The upshoot is that the computer doesn't have to keep converting values from text to binary whenever it finds them. This makes the computer run programs a little more quickly (and saves Sinclair the hassle of having to write a fast routine to convert text to binary) but it wastes large amounts of memory - the value '1', for instance, takes up seven bytes rather than one (one for the text, plus a marker and five binary bytes) and the value -255 takes up ten bytes (four for the text, a marker, and five, once again, for the value).

The way to stop this largesse is to store the numbers in such a way that they can't be converted to binary as you enter them. The Spectrum only converts numbers - sequences of digits. It can't cope with expressions like SQR(PI), and works those out as it goes along.

Consequently it is more economical to type 'INT PI' (two bytes) than '3' (seven bytes - one for the text, a marker and five for the binary) in a DATA statement. You can use NOT PI instead of zero, PI/PI to replace one, -INT PI for minus three and so on, saving four or five bytes each time. The program will go a little more slowly (about 30-40 per cent, in my experience) but the data will occupy less memory.

In general, you will save three bytes on every number if you type 'VAL "number"' rather than 'number' - three bytes are used up by VAL and the two string quotes, but six bytes are saved, since the number is seen as a string and consequently not stored as binary as well as text. Remember, this is only true of the ZX-81 and Spectrum.

It is often a good idea to store your DATA as a CODE block, PEEKing and POKEing values. If many of your numbers are integers between 0 and 255, it is best to store those in single bytes, rather than use five byte floating point numbers.

You can store numbers in their text form, using a word-processor such as Tasword. Put an 'enter' character between lines of data, and commas or spaces between the numbers. Use a relatively small numeric array to contain the address of each line (you'll need a loop to initialise this array by PEEKing the code). Tasword produces a CODE file containing text data which can be loaded at any address.

PEEK and POKE are the most efficient way to store data, especially numbers, but they may be rather slow since you have to PEEK characters one by one whenever you need them.

It is definitely a good idea to divide your program into two parts - one to set up the data and another to process it. This minimises the space taken up by program lines at any point, but it can be unweildy on a cassette system.

There's one excellent book on simple expert systems. 'Build Your Own Expert System' by Chris Naylor contains example Basic programs (for Apple and Spectrum) which use GOTOS to implement a database.

The classic criticism of the GOTO statement is that it leads to unreadable code, but nobody expects to be able to 'read' a database anyway - they should be able to check all the data by asking the system questions, rather than by scrutinising the listing.


Last year I bought a 3K Jupiter Ace.

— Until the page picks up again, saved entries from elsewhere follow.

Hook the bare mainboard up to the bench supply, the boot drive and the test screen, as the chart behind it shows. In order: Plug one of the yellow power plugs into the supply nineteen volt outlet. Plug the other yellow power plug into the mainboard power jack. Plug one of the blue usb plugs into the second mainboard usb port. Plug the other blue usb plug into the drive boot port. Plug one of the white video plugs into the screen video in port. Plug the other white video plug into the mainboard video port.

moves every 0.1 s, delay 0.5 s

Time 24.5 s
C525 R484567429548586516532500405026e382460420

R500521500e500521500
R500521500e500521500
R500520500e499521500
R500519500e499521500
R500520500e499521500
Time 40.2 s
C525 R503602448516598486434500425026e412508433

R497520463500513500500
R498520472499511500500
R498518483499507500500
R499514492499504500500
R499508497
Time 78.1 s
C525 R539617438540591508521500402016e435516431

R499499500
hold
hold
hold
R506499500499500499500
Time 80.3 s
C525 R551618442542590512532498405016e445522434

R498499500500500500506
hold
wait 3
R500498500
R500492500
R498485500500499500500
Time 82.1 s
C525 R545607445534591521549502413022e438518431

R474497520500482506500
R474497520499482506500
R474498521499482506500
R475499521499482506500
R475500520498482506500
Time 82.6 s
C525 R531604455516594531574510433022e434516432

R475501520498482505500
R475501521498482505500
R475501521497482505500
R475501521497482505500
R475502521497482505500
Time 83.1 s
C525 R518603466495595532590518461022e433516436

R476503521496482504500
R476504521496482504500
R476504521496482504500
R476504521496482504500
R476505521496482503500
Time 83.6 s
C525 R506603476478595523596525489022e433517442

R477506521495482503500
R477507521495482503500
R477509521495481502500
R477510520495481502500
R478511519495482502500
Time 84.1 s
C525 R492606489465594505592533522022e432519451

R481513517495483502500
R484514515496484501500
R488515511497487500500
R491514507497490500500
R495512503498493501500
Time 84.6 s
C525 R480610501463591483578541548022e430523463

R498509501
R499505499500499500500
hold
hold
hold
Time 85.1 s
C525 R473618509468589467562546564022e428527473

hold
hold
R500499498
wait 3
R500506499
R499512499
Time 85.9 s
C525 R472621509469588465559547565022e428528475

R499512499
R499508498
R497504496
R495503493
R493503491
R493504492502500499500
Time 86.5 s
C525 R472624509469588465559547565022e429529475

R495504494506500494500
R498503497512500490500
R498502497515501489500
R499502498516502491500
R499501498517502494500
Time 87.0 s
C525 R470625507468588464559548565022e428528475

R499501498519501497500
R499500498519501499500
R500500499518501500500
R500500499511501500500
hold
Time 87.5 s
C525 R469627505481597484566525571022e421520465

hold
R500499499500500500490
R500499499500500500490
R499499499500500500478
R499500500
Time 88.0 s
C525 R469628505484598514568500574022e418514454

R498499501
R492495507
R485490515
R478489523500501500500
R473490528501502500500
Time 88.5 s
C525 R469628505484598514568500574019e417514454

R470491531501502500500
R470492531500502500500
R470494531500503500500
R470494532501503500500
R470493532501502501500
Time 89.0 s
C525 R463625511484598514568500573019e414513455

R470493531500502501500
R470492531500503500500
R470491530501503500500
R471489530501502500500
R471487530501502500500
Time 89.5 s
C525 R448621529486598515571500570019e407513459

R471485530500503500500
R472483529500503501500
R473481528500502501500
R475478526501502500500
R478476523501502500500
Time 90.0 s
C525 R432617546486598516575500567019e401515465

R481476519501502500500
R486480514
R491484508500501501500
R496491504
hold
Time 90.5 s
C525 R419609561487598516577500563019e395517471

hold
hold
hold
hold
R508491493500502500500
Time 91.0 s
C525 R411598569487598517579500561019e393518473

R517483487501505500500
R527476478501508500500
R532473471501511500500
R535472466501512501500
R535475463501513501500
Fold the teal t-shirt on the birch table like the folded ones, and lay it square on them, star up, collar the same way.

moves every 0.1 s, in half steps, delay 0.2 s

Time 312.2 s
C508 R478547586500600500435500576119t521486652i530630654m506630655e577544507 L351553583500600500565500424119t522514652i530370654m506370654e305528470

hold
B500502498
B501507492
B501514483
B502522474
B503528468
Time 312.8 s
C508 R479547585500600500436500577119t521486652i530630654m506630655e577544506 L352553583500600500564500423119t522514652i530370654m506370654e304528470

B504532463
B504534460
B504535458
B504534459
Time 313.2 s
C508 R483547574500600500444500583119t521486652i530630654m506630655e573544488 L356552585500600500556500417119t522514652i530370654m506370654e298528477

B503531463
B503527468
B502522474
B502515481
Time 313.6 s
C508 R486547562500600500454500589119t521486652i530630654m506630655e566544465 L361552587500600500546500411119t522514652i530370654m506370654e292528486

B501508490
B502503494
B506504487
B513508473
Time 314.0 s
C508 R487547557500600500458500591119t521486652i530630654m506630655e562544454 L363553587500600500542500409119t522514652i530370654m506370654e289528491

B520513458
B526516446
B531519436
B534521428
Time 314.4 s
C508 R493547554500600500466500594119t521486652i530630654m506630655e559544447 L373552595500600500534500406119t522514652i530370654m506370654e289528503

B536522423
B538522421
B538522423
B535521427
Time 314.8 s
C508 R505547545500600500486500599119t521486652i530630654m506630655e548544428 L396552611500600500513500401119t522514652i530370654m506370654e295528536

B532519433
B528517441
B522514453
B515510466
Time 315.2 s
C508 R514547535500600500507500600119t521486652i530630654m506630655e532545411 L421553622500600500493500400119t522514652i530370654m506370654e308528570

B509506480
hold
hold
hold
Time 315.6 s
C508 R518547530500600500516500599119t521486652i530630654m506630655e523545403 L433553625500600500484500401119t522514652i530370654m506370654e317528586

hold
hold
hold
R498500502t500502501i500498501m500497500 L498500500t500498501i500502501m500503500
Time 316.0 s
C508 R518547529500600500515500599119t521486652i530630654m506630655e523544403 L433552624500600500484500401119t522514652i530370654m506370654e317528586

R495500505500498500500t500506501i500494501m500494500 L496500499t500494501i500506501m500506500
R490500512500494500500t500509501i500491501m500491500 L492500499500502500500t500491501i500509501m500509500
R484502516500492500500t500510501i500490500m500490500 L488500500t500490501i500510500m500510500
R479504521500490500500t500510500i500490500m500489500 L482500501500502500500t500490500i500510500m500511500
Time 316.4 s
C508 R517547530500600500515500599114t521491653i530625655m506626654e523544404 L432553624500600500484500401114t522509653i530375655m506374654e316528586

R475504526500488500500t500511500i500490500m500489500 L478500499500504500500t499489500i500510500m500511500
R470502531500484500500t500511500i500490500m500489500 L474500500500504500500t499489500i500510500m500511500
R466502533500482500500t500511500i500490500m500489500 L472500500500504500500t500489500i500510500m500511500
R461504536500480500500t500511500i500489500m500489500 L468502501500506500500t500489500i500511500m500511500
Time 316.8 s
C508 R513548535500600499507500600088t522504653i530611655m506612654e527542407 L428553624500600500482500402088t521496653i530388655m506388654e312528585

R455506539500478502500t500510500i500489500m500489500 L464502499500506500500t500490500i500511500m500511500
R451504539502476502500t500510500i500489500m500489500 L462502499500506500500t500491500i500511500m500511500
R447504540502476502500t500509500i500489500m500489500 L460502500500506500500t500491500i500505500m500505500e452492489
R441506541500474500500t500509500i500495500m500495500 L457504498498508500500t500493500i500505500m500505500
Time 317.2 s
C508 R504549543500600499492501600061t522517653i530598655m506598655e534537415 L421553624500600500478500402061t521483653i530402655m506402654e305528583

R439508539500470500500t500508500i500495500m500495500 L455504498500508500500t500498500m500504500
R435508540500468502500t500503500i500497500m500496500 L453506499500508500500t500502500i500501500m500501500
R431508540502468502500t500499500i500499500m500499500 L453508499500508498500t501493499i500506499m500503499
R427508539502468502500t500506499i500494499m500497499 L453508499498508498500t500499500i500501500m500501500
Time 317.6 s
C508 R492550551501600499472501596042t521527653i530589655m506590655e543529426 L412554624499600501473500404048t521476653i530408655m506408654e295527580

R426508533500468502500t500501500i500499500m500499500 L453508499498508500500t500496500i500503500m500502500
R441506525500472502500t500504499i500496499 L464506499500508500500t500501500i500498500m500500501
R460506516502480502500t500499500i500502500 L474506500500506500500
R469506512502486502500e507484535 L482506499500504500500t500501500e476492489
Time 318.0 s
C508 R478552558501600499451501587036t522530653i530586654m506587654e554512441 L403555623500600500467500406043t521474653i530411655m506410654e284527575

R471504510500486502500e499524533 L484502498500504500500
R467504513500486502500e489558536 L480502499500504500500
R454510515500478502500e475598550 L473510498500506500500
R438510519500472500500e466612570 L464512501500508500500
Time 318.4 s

I would like to expand the memory, but I understand that the manufacturers of the computer, Jupiter Cantab, have gone bust. None of the shops near my home stock accessories for the Ace. Is there anywhere I can still get a RAM pack for my computer? Could I plug in the 16K RAM pack from my ZX-81?
John Dewhurst, Middlesborough, Cleveland.

The expansion port on a Jupiter Ace carries the same signals as a ZX-81 port, so it should be possible to connect a ZX-81 RAM pack. However the signals are wired on the port in a different order, so you'll need an adapter to enable the two devices to work together.

Despite the death of Jupiter Cantab there are still a few firms supplying Ace enthusiasts. The stocks of the Jupiter Ace, and add-ons, are now owned by a company called Boldfield Limited Computing (surely not a slight on the performance of the Ace?!). They sell most of the original add-ons, including RAM packs (#23 for 16K), joystick interfaces, keyboard adaptors and so on. They also stock a 'motherboard' which has an Ace expansion plug on one side and a ZX-81 socket on the other. You could use this to connect your Sinclair RAM pack to the Jupiter Ace. It costs #13.80.

For further details you should contact Boldfield at Sussex House, Hobson Street, Cambridge CB1 1NJ.


I have recently changed computer from a Sharp MZ-80A to a BBC Model B. This has meant that all the data I had on cassette for the Sharp's data base is now incompatible with the BBC. As there is so much data on the cassettes it is impractical to type it out again if there is an alternative. What I would like to be able to do is make the data compatible with a BBC data base.
Edward Wilding, Blaby, Leicestershire.

This is a very common problem, in business data processing as well as personal computing. Often companies use the same system for years rather than upgrade to a more useful or efficient one - they simply can't afford the cost of converting all their data from one format to another.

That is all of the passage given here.